29 November 2008

Frida

A film by Julie Taymor

The story of an exceptional woman who lived an unforgettable life. Frida Kahlo, born in Mexico in 1907, endured a life of crippling pain caused by a road accident in her youth, yet her innate energy, passion and love of life, as well as her enormous abilities as a painter, allowed her to overcome this daunting obstacle to achieve fame and recognition. From humble beginnings, Frida Kahlo is a talented artist with a unique vision, and from her enduring relationship with her mentor and husband, Diego Rivera, to her scandalous affairs, Frida's uncompromising personality inspires her greatest creations. She is an artist in every sense of the word – taking and owning all that life gives her and transforming it into unflinching portraits of her soul.

Frida, in many ways, prides herself on her independent, fiery nature, yet when Rivera becomes a part of her life, she quickly succumbs to his seductive charms. She marries him even though she knows he is constitutionally incapable of remaining faithful to her. She accepts this in the knowledge of what lies ahead for her since she is incapable of living without him. That the relationship is one of utter co-dependency is demonstrated by the fact that Rivera, even after their numerous breakups, keeps coming back to his one true love.

But we see also, and empathise with, the hypocrisy inherent in her own romantic dalliances, principally her bisexual flings with other women and even the affair she conducts with Trotsky himself during the period of his exile in Mexico, just before his assassination. Frida is a woman who experiences so many tragic things in life yet she never gives up, she in fact grows stronger, helped through hard times by her wit, her dignity and her love for life and art.

Between 1926, when she made her first self-portrait, and her death in 1954, Frida produced around 200 images. Certainly the biographical details of her remarkable life inflect many aspects of her work, yet her depiction of her body and experiences can also be seen as a response to wider cultural and political debates.

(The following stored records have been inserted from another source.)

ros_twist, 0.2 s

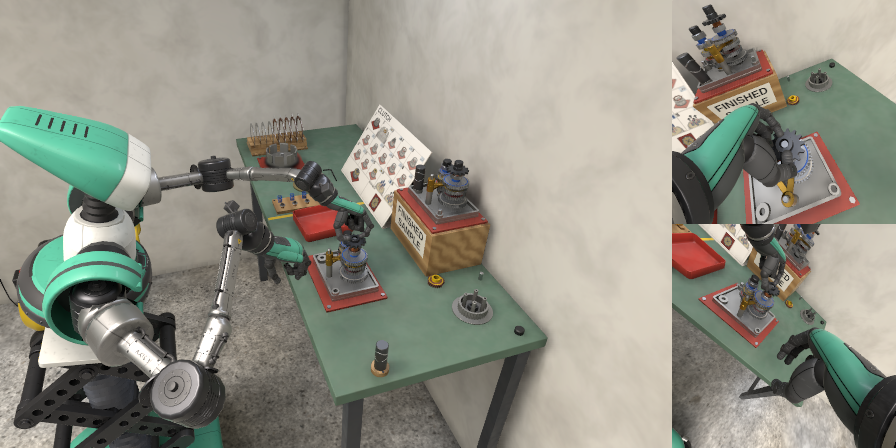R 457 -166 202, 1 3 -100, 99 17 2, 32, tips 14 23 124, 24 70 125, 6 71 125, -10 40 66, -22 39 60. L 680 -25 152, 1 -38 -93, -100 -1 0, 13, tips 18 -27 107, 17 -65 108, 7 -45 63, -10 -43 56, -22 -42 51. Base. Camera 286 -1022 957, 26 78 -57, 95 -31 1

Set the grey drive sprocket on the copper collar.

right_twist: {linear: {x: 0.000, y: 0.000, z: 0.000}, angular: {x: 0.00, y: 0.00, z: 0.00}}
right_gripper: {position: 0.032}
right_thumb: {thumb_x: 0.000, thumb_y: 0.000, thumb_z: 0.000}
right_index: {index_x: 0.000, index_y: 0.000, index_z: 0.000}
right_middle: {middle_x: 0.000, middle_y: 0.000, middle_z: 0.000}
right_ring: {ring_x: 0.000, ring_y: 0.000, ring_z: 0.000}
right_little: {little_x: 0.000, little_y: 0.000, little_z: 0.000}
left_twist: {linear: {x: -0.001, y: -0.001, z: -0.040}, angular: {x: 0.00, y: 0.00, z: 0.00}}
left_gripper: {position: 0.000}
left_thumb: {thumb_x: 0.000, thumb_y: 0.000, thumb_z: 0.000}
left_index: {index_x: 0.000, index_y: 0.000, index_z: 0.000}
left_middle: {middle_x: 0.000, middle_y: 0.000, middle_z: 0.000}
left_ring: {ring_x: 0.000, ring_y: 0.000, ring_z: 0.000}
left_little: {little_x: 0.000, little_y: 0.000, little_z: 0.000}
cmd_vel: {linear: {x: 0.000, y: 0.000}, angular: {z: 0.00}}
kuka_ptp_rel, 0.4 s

For all their apparent naivety, her works frequently reveal an incendiary subtext, whether they are questioning power relationships between developed and developing nations, testing the role of women within a patriarchal society, or attempting to reconcile the global histories and religions of East and West.

Frida Kahlo's unique talent was to make her one of the century's most enduring artists. She is variously enshrined in the popular imagination as a bohemian artist, a victim turned survivor, proto-feminist, sexual adventurer who challenged gender boundaries, and, with her mixed-race parentage, an embodiment of a hybrid, postcolonial world.

Adapted from the biography by Hayden Herrera, the film is a marvellous tribute to a truly unique and remarkable woman, and one of the greatest female artists of the 20th century.